Customizing Healthcare with Big Data

Published January 19, 2017

Any large health organization that seeks to care for large numbers of individuals faces a daunting problem: how to best allocate scarce resources. Recent history would suggest that the industry hasn’t been handling the allocation problem very well. By some estimates, up to 40% of healthcare spending is wasted. Waste comes in several forms: failure to deliver care according to best practices, uncoordinated or fragmented care, over-treatment, and fraud. Identifying these sources of waste can be tricky. Fixing the problem is trickier yet.

While there are several culprits responsible for waste in healthcare spending, one major player has proven particularly difficult to manage: lack of ability to predict health outcomes. This lack of predictive power, results in sheer guesswork when it comes to the allocation of resources such as home care services. To be more accurate, prediction has been difficult until the recent advent of big data. Large-scale data analytics may soon provide the tools we need to make sure that precious healthcare dollars are spent wisely. To explain how this works, it may be useful to compare healthcare spending to weather prediction.

How Healthcare is Like Meteorology 

Predicting healthcare outcomes is much like predicting the weather. In the days prior to computerized weather modeling, it was difficult, depending on where you lived, to predict chances of rain 48 hours into the future, to say nothing of accurately declaring a 5-day forecast. The New England Hurricane of 1938 caught weathermen completely off-guard, with devastating consequences for residents of Long Island. Early 20th century meteorologists simply did not have access to sophisticated analytics that could integrate thousands of pieces of data into a coherent picture. Today, accurate storm forecasts permit resources to be allocated appropriately well in advance of major storms (Hurricane Katrina notwithstanding: The meteorologists predicted the storm accurately; the response is another story).

Similarly, healthcare organizations in the past had access to large amounts of data (usually in the form of insurance claims) but they lacked the means to make sense of these data, or to learn lessons that could help them allocate resources to individual patients. For example, when individuals were admitted to the hospital following a heart attack, physicians and nurses created discharge plans based on practice guidelines that were, at best the result of carefully-designed clinical trials. In practice, these discharge plans were often based on judgment and experience, not on data.

Enter Big Data​

How will the next generation of “healthcare meteorologists” improve outcomes for individual patients? By means of predictive analytics! Today, when a patient is admitted to the hospital for a heart attack, their individual case is compared with millions of prior cases whose outcomes are already known. Predictive analytics allows caregivers to input all of the patient’s unique data and generate a plan that is most likely to result in the best possible outcome.
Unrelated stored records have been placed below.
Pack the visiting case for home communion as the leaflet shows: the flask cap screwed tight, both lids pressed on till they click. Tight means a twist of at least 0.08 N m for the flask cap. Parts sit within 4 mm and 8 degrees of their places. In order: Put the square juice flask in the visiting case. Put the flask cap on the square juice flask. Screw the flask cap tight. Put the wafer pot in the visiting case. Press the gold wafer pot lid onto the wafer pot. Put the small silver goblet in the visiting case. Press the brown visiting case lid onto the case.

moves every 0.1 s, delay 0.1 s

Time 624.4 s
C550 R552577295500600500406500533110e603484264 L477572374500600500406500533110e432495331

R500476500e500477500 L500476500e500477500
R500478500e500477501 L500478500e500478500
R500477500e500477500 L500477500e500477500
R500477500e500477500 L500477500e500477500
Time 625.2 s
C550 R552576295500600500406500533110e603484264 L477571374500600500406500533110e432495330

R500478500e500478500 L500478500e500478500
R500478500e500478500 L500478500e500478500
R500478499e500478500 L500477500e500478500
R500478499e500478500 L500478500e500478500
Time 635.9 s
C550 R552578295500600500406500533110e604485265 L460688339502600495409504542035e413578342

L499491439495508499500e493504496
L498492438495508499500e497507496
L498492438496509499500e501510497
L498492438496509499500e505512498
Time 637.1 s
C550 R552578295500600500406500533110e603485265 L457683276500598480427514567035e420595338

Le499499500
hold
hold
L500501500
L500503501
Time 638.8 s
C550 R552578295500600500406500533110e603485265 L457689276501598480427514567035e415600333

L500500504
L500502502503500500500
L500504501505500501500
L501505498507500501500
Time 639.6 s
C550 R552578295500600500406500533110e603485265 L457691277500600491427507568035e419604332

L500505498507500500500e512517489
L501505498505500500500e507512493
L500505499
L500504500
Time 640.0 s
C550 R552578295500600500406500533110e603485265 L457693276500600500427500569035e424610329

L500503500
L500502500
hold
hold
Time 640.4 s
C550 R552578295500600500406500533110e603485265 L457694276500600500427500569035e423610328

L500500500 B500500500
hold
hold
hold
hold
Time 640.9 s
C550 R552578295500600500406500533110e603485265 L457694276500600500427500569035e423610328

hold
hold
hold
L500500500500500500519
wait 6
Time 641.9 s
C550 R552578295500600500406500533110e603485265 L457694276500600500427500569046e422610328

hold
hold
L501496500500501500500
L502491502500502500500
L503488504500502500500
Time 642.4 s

In this patient’s case, this would mean preventing hospital re-admission, choosing the appropriate level of post-acute care, and allowing them to return home as healthy as possible.

The promise of big data does not end when the patient leaves the hospital. Integrated systems of communication between the patient, their care providers, home care agencies and post-acute care facilities allow the system to learn from every patient who experiences a health event. Predictive analytics systems are designed to improve their outputs over time.

The Future of Big Data in Healthcare

In the past, decision-making in healthcare was often driven by templates and top-down practice guidelines. These worked well-enough, but big data promises to provide even better outcomes. Big data in healthcare creates decision-making processes that place the patient, not a bureaucratic, template-generating machine, at the center. The patient’s individual preferences and needs are the starting point. From there, healthcare providers will employ accurate, constantly improving data to draw a map of the shortest distance between the patient and the desired outcome, health and well-being. Today’s healthcare “weather forecasters” never had it so good.